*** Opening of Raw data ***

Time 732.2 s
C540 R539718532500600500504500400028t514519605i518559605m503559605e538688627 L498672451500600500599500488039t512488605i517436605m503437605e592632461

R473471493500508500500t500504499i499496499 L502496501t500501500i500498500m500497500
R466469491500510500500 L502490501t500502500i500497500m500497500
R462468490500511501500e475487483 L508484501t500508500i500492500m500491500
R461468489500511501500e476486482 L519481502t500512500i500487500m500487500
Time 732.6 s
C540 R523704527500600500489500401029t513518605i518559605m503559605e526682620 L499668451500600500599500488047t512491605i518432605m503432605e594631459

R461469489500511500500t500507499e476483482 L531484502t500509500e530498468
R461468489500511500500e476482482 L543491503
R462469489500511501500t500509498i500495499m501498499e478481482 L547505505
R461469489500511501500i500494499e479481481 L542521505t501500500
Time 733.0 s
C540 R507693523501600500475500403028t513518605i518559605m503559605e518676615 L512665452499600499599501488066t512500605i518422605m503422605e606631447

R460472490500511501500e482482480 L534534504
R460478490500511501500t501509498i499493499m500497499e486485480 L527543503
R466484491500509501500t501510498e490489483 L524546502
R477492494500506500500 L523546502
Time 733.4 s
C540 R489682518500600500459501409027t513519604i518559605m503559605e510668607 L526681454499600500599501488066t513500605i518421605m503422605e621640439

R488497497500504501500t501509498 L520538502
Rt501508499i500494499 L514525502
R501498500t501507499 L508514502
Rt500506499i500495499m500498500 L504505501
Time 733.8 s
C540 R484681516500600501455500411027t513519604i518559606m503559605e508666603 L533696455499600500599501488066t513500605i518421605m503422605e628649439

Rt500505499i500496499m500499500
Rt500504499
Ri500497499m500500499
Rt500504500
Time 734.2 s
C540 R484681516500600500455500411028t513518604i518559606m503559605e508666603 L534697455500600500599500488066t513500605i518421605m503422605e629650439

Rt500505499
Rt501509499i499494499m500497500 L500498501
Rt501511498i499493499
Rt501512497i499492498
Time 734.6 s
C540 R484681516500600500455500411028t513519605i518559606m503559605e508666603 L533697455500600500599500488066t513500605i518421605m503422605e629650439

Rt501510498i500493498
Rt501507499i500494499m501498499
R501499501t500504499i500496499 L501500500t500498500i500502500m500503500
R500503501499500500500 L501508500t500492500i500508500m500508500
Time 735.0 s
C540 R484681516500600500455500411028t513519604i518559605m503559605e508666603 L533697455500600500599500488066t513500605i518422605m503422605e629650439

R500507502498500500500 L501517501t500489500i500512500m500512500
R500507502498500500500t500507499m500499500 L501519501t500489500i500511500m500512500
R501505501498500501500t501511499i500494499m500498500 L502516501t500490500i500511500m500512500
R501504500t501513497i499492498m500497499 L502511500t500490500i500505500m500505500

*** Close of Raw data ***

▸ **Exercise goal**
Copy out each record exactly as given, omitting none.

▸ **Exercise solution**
Time 732.2 s
C540 R539718532500600500504500400028t514519605i518559605m503559605e538688627 L498672451500600500599500488039t512488605i517436605m503437605e592632461

R473471493500508500500t500504499i499496499 L502496501t500501500i500498500m500497500
R466469491500510500500 L502490501t500502500i500497500m500497500
R462468490500511501500e475487483 L508484501t500508500i500492500m500491500
R461468489500511501500e476486482 L519481502t500512500i500487500m500487500
Time 732.6 s
C540 R523704527500600500489500401029t513518605i518559605m503559605e526682620 L499668451500600500599500488047t512491605i518432605m503432605e594631459

R461469489500511500500t500507499e476483482 L531484502t500509500e530498468
R461468489500511500500e476482482 L543491503
R462469489500511501500t500509498i500495499m501498499e478481482 L547505505
R461469489500511501500i500494499e479481481 L542521505t501500500
Time 733.0 s
C540 R507693523501600500475500403028t513518605i518559605m503559605e518676615 L512665452499600499599501488066t512500605i518422605m503422605e606631447

R460472490500511501500e482482480 L534534504
R460478490500511501500t501509498i499493499m500497499e486485480 L527543503
R466484491500509501500t501510498e490489483 L524546502
R477492494500506500500 L523546502
Time 733.4 s
C540 R489682518500600500459501409027t513519604i518559605m503559605e510668607 L526681454499600500599501488066t513500605i518421605m503422605e621640439

R488497497500504501500t501509498 L520538502
Rt501508499i500494499 L514525502
R501498500t501507499 L508514502
Rt500506499i500495499m500498500 L504505501
Time 733.8 s
C540 R484681516500600501455500411027t513519604i518559606m503559605e508666603 L533696455499600500599501488066t513500605i518421605m503422605e628649439

Rt500505499i500496499m500499500
Rt500504499
Ri500497499m500500499
Rt500504500
Time 734.2 s
C540 R484681516500600500455500411028t513518604i518559606m503559605e508666603 L534697455500600500599500488066t513500605i518421605m503422605e629650439

Rt500505499
Rt501509499i499494499m500497500 L500498501
Rt501511498i499493499
Rt501512497i499492498
Time 734.6 s
C540 R484681516500600500455500411028t513519605i518559606m503559605e508666603 L533697455500600500599500488066t513500605i518421605m503422605e629650439

Rt501510498i500493498
Rt501507499i500494499m501498499
R501499501t500504499i500496499 L501500500t500498500i500502500m500503500
R500503501499500500500 L501508500t500492500i500508500m500508500
Time 735.0 s
C540 R484681516500600500455500411028t513519604i518559605m503559605e508666603 L533697455500600500599500488066t513500605i518422605m503422605e629650439

R500507502498500500500 L501517501t500489500i500512500m500512500
R500507502498500500500t500507499m500499500 L501519501t500489500i500511500m500512500
R501505501498500501500t501511499i500494499m500498500 L502516501t500490500i500511500m500512500
R501504500t501513497i499492498m500497499 L502511500t500490500i500505500m500505500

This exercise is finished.